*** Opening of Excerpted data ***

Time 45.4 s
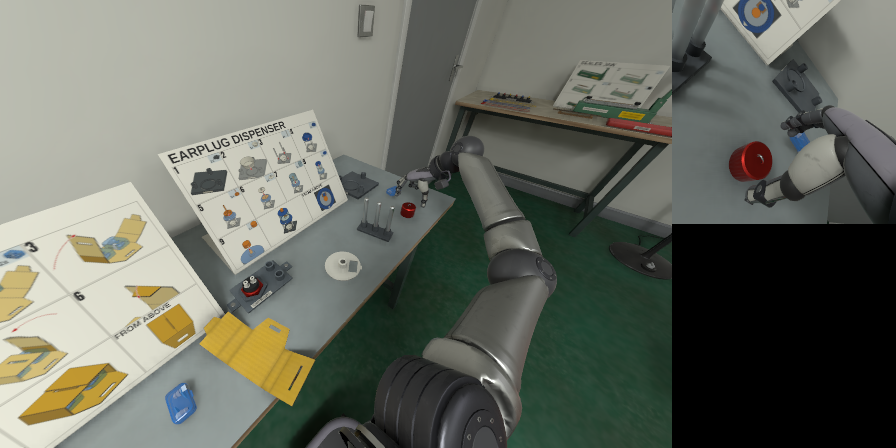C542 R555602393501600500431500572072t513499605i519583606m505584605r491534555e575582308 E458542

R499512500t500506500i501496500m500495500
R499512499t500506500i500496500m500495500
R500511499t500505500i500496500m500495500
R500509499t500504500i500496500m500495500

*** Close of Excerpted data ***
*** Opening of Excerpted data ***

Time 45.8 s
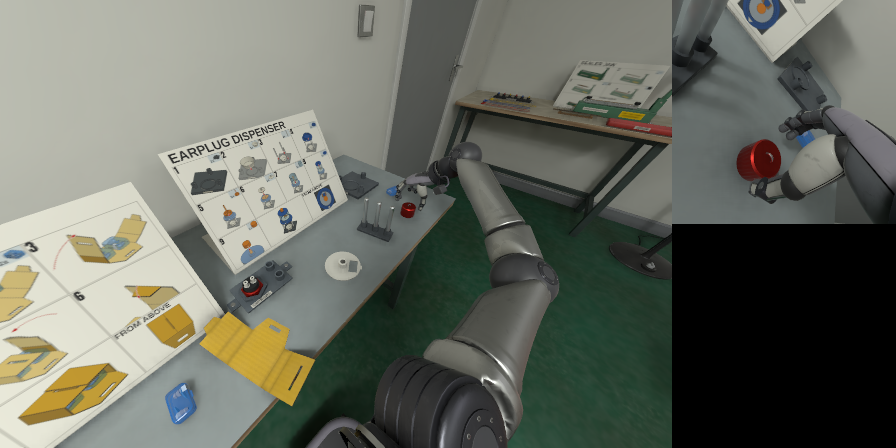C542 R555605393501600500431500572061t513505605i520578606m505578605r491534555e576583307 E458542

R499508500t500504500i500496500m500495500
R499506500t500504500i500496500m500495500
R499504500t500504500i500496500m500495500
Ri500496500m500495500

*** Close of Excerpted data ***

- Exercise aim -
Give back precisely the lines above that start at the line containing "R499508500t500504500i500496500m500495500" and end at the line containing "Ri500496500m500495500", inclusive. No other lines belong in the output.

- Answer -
R499508500t500504500i500496500m500495500
R499506500t500504500i500496500m500495500
R499504500t500504500i500496500m500495500
Ri500496500m500495500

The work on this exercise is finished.